Roger ignored the hint. Although rare beef wasn’t his first choice either, he reminded himself that he was lucky to be able to eat solid food at all. That ability saved him a lot of inconvenience. [What time did you make the reservation?]
[Six thirty. Claude and Eloise are expecting us at the Hilton at six, so that gives us a little while to talk before we walk up to the restaurant. I figured the earlier we started the less crowded it would be—better for you and Claude. I wonder what possessed him to invite us out to dinner in the first place?]
[Something to celebrate, I gather. We’ll find out when he wants to tell us.] Roger’s half-brother Claude had a sometimes annoying flair for the dramatic. Not surprising, considering he was an actor.
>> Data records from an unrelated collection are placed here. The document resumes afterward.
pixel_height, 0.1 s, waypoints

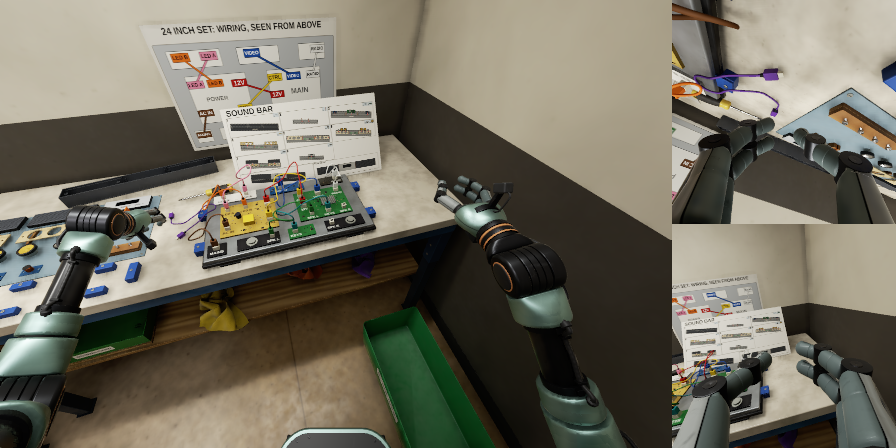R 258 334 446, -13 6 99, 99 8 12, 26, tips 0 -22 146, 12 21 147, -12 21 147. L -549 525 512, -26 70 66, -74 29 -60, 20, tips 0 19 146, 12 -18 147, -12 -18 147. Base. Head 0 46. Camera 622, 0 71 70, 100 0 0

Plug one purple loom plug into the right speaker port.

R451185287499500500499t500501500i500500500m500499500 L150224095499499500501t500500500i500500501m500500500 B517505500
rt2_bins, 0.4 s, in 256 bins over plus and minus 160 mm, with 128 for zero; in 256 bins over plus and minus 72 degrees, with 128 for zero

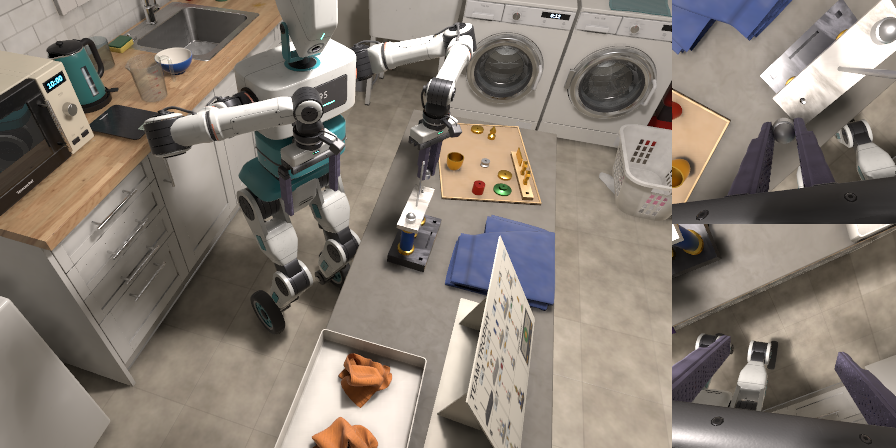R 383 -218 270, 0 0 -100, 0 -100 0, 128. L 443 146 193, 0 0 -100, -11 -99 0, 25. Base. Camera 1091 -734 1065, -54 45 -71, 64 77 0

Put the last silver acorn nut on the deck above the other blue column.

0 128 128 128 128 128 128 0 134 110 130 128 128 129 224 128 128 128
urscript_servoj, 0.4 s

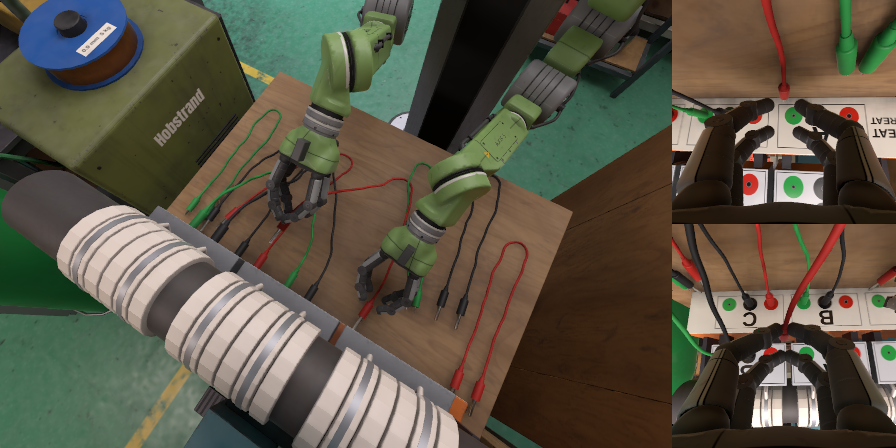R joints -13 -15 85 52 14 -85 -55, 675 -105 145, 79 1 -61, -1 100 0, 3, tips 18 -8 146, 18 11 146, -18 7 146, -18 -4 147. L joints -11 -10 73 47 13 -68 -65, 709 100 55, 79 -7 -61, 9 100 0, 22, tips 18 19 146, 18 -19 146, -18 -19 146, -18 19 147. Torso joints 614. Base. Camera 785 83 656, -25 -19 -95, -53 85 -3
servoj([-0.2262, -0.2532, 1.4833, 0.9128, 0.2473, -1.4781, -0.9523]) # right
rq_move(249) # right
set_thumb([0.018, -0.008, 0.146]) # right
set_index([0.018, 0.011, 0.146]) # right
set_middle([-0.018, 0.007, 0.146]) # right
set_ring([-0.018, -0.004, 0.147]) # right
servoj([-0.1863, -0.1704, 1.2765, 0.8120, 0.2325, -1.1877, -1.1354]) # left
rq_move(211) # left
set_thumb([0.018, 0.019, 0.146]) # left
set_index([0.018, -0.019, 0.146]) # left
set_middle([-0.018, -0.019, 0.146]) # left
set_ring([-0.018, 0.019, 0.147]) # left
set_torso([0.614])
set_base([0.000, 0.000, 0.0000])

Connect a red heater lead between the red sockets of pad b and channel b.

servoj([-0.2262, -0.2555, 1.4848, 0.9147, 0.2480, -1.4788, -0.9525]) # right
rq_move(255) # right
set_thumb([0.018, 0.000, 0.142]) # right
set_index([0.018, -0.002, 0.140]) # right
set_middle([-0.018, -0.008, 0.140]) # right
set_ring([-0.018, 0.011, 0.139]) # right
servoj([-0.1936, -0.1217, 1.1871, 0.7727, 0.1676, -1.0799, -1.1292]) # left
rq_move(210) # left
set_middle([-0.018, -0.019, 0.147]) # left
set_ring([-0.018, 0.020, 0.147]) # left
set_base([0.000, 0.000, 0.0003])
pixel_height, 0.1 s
He and his wife were in the area for a pair of conferences, a science fiction convention in College Park this weekend and the Modern Language Association conference in Washington right after Christmas. The latter concerned only Eloise, in her role as an English professor; Claude would probably spend that time catching up on sleep. In between their various obligations, the couple would share a leisurely visit with Roger and Britt.
Roger detached himself from Britt’s thoughts, except for the wordless bond that joined them constantly. The bond that sustained him even more than the tangible nourishment she gave him. At his insistence they restricted that communion to weekends. On a Tuesday evening he shouldn’t be tormenting himself by thinking of it.
Yet how could he avoid thinking of what he craved, when Britt deliberately tempted h
im to break his own rules? He knew that hint she’d dropped had been only the opening salvo in her attack.
He took the empty martini glass to the kitchen and went into the guest bath to wash up. The cool water felt good. Putting his shirt and tie back on, he checked his appearance in the mirror. He knew his aquiline profile and gray-streaked black hair gave him an air of dignity, which he exploited when dealing with patients. Britt used a less intimidating style, projecting a sort of elder sister persona that induced her patients to open up.
Studying his reflection, Roger noted that he now looked Britt’s age or a little younger, though she was forty-nine to his fifty-four. His appearance had not changed since the day fourteen years past when he had contracted to become her associate. His failure to age didn’t seem to disturb her. Sooner or later, he knew he would have to make himself look older for his own safety. Fortunately, a man’s cosmetic age was expected to vary less radically than a woman’s.
When Roger sat on the couch again, leaning back to rest his eyes while waiting for Britt, Sigmund jumped onto his lap. Slowly he stroked the cat, enjoying the ripple of the silken fur. One of the best tranquilizers available.
A moment later he heard Britt returning and opened his eyes to look at her. She wore an emerald green dress—to match her eyes—with a short jacket. Knee-high boots, more decorative than functional, contrasted with the huge, thoroughly inelegant shoulder purse that she parted with only on the most formal of occasions. She’d restyled her golden-red hair from the tight knot she wore at the office to a softer French twist. “How do I look, colleague?”
“Perfect, as usual.” He drank in the vibrant pink glow of her aura, a tranquilizer even more effective than a cat’s purr.